Secondly, the prior art:
in the process of extracting fluorescent grade europium oxide from samarium-europium-gadolinium enriched material, the key procedure is to prepare a europium-rich solution. At present, reduction-extraction methods, reduction-alkalinity methods and electrolytic reduction methods are mainly available, and the reduction-extraction method is the most widely used method. The original working procedure is that samarium europium gadolinium feed liquid, magnesium sulfate and zinc powder are mixed according to a certain proportion and are respectively added into reduction reaction tanks which independently run, and through single-stage reaction, the zinc powder reduces trivalent europium ions into divalent europium ions, and the reaction equation of the zinc powder reducing the trivalent europium ions into the divalent europium ions is carried out according to the formula (1):
the reaction of divalent europium ion with sulfate radical to produce stable europium sulfate, the reaction of divalent europium ion with sulfate radical proceeds according to the following equation (2):
after precipitation, the precipitate in each reduction reaction tank is added into a vacuum filter and filtered, and filter cakes are europium sulfate and excessive zinc powder, and the europium oxide content (Eu) in the filter cakes2O3/Σ REO) is more than or equal to 93%; the filtrate is a low europium samarium europium gadolinium solution with europium oxide content (Eu)2O3The/sigma REO) is less than or equal to 0.2 percent. In the reaction process, the ratio of the actual addition amount of zinc powder to the content of europium oxide in the rich samarium europium gadolinium is 1: 1(W/W), in order to ensure that trivalent europium ions have higher reduction rate, the addition amount of zinc powder is 2-4 times of the theoretical amount, excessive zinc powder which is not fully utilized by reaction enters a filter cake after being filtered along with the precipitation of europium sulfate, enters a dissolution reaction tank together, and also participates in the reaction in the dissolution process of hydrochloric acid and hydrogen peroxide to form ZnCI2Into a europium-rich solution.

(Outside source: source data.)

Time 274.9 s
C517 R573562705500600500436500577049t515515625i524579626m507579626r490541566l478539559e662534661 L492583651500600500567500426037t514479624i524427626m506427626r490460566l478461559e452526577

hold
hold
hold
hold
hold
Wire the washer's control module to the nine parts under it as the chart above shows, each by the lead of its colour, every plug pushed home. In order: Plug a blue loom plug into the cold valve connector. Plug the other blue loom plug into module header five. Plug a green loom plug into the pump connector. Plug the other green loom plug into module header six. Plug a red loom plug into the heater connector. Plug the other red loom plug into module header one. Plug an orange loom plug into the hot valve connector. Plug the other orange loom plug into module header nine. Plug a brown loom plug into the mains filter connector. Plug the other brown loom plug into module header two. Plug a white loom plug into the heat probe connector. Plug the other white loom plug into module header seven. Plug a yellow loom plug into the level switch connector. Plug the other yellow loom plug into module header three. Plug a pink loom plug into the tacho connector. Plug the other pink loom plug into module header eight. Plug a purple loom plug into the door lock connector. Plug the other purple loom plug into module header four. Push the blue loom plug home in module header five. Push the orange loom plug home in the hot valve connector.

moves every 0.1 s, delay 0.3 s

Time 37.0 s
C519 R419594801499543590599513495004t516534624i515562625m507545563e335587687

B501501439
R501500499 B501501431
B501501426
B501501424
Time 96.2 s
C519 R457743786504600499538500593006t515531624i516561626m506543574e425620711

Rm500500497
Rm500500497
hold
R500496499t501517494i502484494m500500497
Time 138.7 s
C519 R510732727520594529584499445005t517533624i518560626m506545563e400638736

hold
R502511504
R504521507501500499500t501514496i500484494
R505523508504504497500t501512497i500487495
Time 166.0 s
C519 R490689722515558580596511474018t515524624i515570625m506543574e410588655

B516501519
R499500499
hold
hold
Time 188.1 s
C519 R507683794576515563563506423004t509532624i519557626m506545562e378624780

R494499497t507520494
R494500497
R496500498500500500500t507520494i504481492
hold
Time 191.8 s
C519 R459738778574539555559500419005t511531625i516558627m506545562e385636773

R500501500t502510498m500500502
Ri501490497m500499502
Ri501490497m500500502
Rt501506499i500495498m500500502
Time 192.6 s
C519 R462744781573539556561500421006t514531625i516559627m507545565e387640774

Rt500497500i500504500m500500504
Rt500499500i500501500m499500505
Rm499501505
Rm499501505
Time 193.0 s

Dissolving europium sulfate precipitate by hydrochloric acid and hydrogen peroxide according to the following reaction equation (3):
the zinc powder participates in hydrochloric acid and hydrogen peroxide to dissolve europium sulfate precipitate, and the reaction is carried out according to the following reaction equation (4):
the excessive zinc powder wastes the zinc powder, increases the consumption of hydrochloric acid and hydrogen peroxide, and increases the content of zinc ions in the europium-rich solution, thereby increasing the difficulty of the reprocessing process of the europium-rich solution and the production cost.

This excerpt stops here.